Leonardo Bras <[email protected]> wrote:
> When zero-copy-send is enabled, each loop iteration of the
> multifd_send_thread will calls for qio_channel_write_*() twice: The first
> one for sending the header without zero-copy flag and the second one for
> sending the memory pages, with zero-copy flag enabled.
>
> This ends up calling two syscalls per loop iteration, where one should be
> enough.
>
> Also, since the behavior for non-zero-copy write is synchronous, and the
> behavior for zero-copy write is asynchronous, it ends up interleaving
> synchronous and asynchronous writes, hurting performance that could
> otherwise be improved.
>
> The choice of sending the header without the zero-copy flag in a separated
> write happened because the header memory area would be reused in the next
> write, so it was almost certain to have changed before the kernel could
> send the packet.
>
> To send the packet with zero-copy, create an array of header area instead
> of a single one, and use a different header area after each write. Also,
> flush the sending queue after all the headers have been used.
>
> To avoid adding a zero-copy conditional in multifd_send_fill_packet(),
> add a packet parameter (the packet that should be filled). This way it's
> simpler to pick which element of the array will be used as a header.
>
> Suggested-by: Juan Quintela <[email protected]>
> Signed-off-by: Leonardo Bras <[email protected]>
>
> + if (use_zero_copy_send) {
> + p->packet_idx = (p->packet_idx + 1) % HEADER_ARR_SZ;
> +
> + if (!p->packet_idx && (multifd_zero_copy_flush(p->c) < 0)) {
> + break;
> + }
> + header = (void *)p->packet + p->packet_idx * p->packet_len;
Isn't this equivalent to?
header = &(p->packet[p->packet_idx]);
> for (i = 0; i < thread_count; i++) {
> MultiFDSendParams *p = &multifd_send_state->params[i];
> + int j;
For new code you can:
> qemu_mutex_init(&p->mutex);
> qemu_sem_init(&p->sem, 0);
> @@ -940,9 +940,13 @@ int multifd_save_setup(Error **errp)
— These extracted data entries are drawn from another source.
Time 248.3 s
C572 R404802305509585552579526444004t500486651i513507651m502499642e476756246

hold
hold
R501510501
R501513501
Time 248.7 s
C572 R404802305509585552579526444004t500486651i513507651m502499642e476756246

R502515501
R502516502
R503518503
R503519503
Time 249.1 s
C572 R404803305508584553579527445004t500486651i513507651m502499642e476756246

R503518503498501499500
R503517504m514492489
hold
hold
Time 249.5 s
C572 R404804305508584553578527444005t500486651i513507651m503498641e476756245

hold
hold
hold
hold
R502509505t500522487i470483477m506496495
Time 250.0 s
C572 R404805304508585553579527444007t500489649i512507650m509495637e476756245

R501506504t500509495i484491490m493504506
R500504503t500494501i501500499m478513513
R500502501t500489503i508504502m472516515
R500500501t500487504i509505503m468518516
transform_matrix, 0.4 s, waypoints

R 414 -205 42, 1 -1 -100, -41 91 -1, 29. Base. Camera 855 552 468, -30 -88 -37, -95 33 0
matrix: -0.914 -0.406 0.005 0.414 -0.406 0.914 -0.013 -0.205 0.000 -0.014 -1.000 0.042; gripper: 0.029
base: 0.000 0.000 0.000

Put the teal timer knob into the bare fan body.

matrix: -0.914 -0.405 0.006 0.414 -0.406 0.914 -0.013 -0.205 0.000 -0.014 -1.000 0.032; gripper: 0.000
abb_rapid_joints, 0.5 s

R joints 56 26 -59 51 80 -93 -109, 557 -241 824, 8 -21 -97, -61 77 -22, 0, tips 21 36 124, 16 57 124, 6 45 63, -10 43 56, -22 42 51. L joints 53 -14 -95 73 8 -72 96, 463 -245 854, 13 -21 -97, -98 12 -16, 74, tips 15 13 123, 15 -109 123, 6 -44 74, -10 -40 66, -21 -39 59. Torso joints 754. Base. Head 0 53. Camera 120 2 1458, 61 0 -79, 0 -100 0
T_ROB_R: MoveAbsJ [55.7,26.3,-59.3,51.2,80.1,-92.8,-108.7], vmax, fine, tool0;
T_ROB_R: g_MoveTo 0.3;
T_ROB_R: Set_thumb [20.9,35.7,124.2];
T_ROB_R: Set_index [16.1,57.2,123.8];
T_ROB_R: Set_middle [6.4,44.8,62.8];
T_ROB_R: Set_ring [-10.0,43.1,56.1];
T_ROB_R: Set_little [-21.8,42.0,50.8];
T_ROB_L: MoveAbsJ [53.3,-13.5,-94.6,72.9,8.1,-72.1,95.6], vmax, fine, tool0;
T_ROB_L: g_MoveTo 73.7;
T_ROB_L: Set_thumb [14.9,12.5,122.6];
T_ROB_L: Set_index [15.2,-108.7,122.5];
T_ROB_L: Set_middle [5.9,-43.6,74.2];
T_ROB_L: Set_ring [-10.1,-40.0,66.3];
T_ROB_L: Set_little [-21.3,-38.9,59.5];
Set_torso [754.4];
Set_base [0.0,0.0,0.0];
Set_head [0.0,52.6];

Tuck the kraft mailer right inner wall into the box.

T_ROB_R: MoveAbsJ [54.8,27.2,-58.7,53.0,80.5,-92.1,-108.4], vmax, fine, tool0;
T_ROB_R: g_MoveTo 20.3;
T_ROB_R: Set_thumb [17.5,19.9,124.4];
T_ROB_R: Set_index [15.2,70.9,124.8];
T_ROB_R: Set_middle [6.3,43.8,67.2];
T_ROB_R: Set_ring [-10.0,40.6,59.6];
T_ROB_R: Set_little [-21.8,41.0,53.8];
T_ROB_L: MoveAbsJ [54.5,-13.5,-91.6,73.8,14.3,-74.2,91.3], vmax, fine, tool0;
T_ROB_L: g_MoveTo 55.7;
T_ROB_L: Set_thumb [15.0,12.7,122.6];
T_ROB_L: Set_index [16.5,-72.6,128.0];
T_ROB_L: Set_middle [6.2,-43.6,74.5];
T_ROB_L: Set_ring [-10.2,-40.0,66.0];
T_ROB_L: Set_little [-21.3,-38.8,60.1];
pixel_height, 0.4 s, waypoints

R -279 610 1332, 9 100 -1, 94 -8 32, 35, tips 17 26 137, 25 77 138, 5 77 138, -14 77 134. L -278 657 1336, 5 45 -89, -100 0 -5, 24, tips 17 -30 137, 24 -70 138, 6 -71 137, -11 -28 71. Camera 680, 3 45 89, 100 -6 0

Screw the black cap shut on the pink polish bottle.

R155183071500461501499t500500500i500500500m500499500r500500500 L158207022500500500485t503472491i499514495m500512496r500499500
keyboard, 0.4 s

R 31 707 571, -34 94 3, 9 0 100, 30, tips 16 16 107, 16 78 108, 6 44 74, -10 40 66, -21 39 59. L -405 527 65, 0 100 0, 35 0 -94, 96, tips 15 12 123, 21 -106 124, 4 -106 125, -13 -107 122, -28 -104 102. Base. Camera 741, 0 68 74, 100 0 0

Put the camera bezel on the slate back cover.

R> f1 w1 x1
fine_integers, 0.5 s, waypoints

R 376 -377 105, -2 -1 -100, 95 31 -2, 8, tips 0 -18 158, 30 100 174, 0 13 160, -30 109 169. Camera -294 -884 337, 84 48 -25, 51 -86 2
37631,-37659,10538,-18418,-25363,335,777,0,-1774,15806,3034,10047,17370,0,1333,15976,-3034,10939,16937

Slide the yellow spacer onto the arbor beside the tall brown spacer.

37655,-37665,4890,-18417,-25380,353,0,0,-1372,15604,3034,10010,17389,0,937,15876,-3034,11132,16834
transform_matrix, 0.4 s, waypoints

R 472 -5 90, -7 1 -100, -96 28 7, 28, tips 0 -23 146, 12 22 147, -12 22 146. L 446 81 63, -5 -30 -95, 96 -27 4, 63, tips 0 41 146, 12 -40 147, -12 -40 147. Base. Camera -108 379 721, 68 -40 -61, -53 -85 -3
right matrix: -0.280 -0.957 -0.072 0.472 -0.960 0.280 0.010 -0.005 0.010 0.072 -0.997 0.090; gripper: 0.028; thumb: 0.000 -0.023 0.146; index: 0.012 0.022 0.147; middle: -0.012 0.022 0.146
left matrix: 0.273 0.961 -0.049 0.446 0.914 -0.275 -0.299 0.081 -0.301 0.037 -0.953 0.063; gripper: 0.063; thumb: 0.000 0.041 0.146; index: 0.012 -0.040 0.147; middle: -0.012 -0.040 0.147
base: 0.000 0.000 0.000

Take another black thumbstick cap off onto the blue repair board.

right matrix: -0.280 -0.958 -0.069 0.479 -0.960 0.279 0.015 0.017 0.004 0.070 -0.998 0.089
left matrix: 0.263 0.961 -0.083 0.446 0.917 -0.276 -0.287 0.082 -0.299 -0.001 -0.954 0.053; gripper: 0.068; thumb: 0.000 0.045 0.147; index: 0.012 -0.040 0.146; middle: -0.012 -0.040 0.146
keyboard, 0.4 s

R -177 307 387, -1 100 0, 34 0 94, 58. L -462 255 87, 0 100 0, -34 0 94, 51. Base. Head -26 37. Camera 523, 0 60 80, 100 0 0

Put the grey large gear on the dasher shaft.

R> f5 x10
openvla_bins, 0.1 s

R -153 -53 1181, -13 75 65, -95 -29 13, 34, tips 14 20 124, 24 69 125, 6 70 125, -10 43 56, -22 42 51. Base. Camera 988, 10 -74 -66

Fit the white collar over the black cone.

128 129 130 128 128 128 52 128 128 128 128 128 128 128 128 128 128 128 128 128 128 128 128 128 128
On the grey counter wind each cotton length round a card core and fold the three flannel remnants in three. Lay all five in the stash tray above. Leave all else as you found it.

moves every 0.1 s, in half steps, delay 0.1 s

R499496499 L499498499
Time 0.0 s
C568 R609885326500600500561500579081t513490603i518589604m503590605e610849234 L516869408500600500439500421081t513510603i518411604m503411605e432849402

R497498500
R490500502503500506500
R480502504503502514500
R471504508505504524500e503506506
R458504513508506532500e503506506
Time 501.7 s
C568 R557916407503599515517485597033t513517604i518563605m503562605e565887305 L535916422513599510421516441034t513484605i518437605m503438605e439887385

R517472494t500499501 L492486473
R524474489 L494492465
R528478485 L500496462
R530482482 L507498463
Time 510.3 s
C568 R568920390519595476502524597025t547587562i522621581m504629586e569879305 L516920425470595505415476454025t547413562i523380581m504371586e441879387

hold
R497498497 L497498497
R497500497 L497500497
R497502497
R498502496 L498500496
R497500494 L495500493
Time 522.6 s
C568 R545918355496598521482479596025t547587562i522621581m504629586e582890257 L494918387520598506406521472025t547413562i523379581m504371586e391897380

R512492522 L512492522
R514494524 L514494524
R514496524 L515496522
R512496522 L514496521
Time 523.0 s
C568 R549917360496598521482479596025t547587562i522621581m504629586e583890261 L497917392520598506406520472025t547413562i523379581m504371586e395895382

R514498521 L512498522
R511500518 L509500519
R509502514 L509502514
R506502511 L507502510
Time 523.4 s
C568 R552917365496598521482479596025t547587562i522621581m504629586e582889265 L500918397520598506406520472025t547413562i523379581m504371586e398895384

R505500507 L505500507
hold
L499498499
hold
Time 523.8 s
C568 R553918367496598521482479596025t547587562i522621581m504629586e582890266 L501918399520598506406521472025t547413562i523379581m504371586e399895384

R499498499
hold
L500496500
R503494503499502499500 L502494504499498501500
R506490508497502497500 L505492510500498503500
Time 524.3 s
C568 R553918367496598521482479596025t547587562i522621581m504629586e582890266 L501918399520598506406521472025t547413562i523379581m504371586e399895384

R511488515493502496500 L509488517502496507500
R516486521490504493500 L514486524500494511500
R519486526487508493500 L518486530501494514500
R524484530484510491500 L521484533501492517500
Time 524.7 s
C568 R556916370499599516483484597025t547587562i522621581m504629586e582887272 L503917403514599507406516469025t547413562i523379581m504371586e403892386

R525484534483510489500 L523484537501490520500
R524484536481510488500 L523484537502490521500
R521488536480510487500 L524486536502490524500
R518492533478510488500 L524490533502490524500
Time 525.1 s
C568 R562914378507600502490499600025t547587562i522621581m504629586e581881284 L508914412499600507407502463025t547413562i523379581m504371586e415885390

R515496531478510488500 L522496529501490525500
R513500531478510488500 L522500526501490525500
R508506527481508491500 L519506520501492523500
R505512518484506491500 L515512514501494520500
> p->pages = multifd_pages_init(page_count);
> p->packet_len = sizeof(MultiFDPacket_t)
> + sizeof(uint64_t) * page_count;
> - p->packet = g_malloc0(p->packet_len);
> - p->packet->magic = cpu_to_be32(MULTIFD_MAGIC);
> - p->packet->version = cpu_to_be32(MULTIFD_VERSION);
> + p->packet = g_malloc0_n(HEADER_ARR_SZ, p->packet_len);
> + for (j = 0; j < HEADER_ARR_SZ ; j++) {
for (int j = 0; j < HEADER_ARR_SZ ; j++) {
> + MultiFDPacket_t *packet = (void *)p->packet + j * p->packet_len;
> + packet->magic = cpu_to_be32(MULTIFD_MAGIC);
> + packet->version = cpu_to_be32(MULTIFD_VERSION);
Can't you use here:
packet[j].magic = cpu_to_be32(MULTIFD_MAGIC);
packet[j].version = cpu_to_be32(MULTIFD_VERSION);
And call it a day?
The rest is fine for me. Thanks for the effort.
Later, Juan.